Driving south on Interstate 83 away from Schiller Park and toward the city, the Cadillac exited on Irving Park Road and headed for a small side street located in the town of Bensenville. A tiny suburb that sits directly on the border of Chicago proper. Stopping in the driveway of high-powered Outfit member Louis “Louie the Mooch” Eboli’s house, Marcello turned off the ignition. The three men exited the vehicle, and the Spilotros were ushered into the house through a side door that had been left open for them. Still acting on the pretense that they were coming to attend a benign mob get-together, Marcello mad
e casual conversation with Tony and Michael as they entered the residence. Met at the door by Eboli, Outfit boss Joe Ferriola, and Outfit underboss Sam “Wings” Carlisi, the men then made their way to the back of the house. Marcello opened a door leading to the basement and Carlisi escorted the Spilotro brothers, Michael and then Tony, down the stairs to their pending slaughter. A cadre of bloodthirsty hit men awaited them, murder their only agenda. Instead of an initiation ceremony, it was a death trap. They were descending into hell, and Tony Spilotro, a man who had made a reputation of being able to elude volatile situations unscathed, could do nothing but pray for a quick passing. Unfortunately for him, his prayers would not be answered.
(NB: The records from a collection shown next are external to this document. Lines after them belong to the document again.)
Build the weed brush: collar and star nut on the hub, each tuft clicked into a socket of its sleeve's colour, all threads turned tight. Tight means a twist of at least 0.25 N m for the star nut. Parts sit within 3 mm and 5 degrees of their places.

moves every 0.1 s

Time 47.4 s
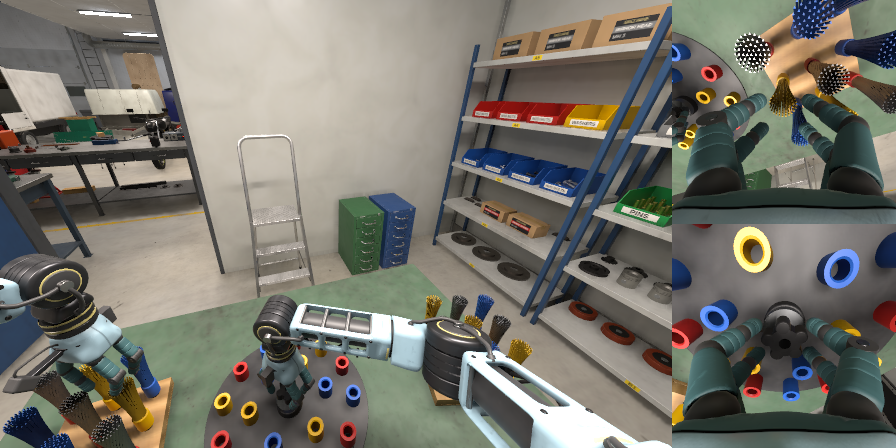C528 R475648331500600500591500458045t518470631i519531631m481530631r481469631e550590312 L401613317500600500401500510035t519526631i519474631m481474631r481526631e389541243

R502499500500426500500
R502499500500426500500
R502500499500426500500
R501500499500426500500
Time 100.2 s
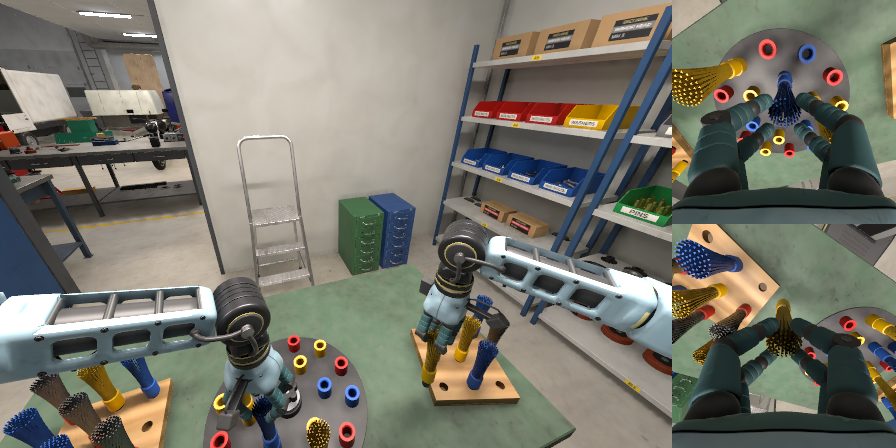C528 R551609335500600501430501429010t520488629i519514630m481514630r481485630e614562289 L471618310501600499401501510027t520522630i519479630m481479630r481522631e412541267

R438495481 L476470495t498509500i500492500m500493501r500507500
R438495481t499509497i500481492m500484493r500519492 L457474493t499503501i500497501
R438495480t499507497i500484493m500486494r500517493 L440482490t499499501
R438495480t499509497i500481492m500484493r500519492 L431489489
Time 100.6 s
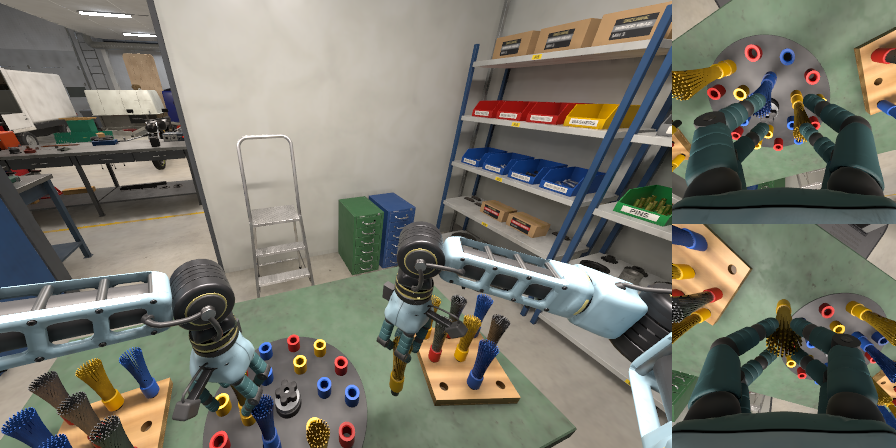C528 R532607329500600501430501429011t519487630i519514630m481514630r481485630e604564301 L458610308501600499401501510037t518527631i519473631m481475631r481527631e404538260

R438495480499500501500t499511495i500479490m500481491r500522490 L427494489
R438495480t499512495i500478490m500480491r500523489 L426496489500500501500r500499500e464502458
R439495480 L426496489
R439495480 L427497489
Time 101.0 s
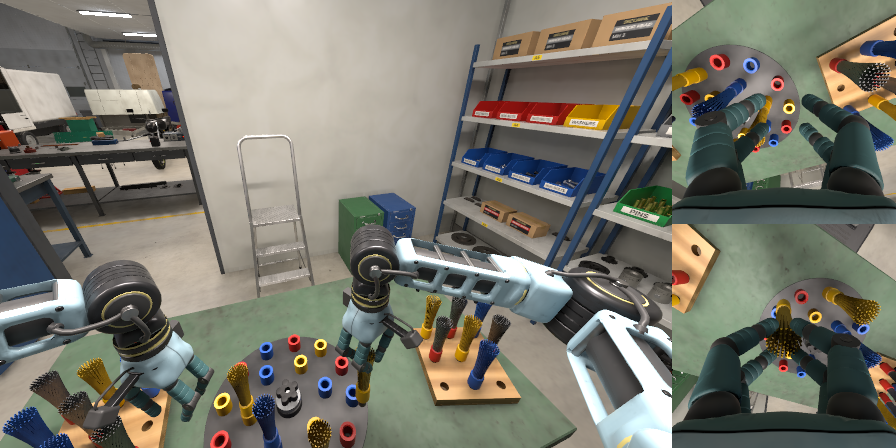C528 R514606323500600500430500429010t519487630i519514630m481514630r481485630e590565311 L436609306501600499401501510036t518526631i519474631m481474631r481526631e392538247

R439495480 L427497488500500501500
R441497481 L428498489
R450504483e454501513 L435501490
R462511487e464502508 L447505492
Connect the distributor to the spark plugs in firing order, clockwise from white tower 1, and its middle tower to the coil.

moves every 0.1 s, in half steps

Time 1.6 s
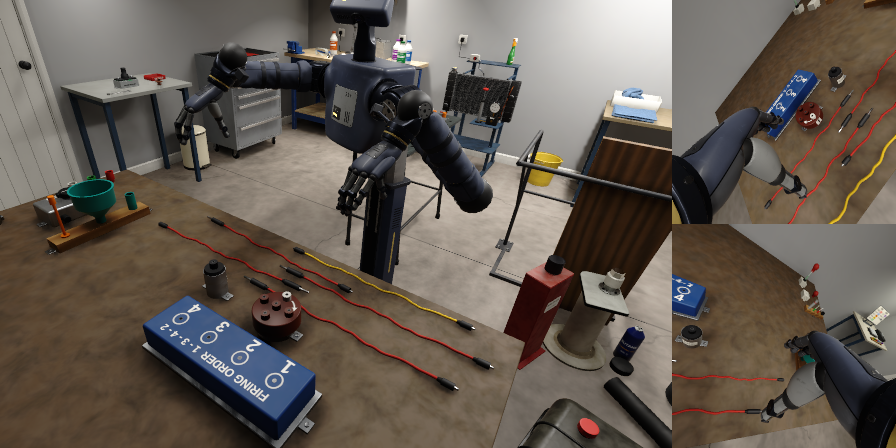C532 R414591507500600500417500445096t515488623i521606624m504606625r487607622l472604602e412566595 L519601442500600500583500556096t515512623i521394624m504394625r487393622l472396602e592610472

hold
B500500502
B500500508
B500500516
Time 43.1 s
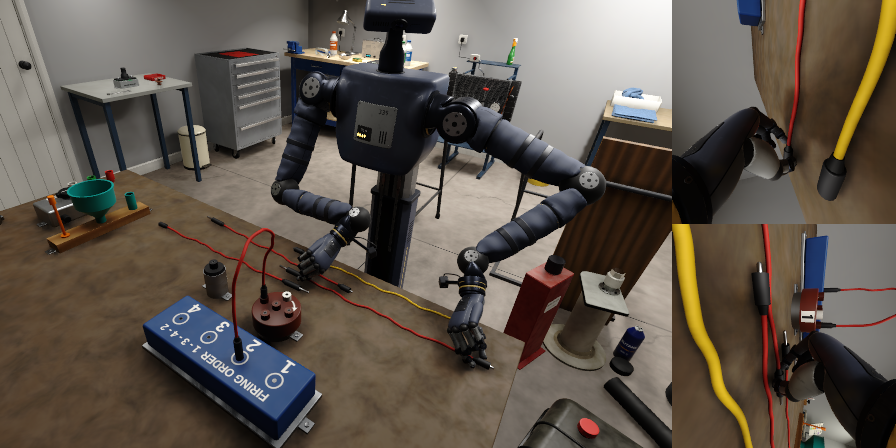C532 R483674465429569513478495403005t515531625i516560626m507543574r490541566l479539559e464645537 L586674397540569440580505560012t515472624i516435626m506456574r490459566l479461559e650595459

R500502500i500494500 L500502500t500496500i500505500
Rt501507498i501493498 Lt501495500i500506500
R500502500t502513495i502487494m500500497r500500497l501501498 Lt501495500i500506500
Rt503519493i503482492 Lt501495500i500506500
When Michael reached the bottom of the stairwell, he was met by Outfit soldier Nicholas “Nicky Breeze” Calabrese, who shook his hand as part of the ruse that a making ceremony was about to commence. Within seconds of the docile greeting, carnage-strewn chaos erupted. Michael was tackled by Louie Eboli. Several Outfit hit men converged on the younger Spilotro and began viciously beating and stomping him in a flurry of fists and feet. Before he could do anything to defend himself, Tony was grabbed from behind and pushed to the cold and dirty basement floor. With Tony forced to watch, Michael was finally put out of his misery, strangled to death with a strip of electrical cord by Eboli. The murderous thugs then turned their attention to Tony. Knowing his fate, he asked his killers for permission to say one last novena before he met his maker. They refused.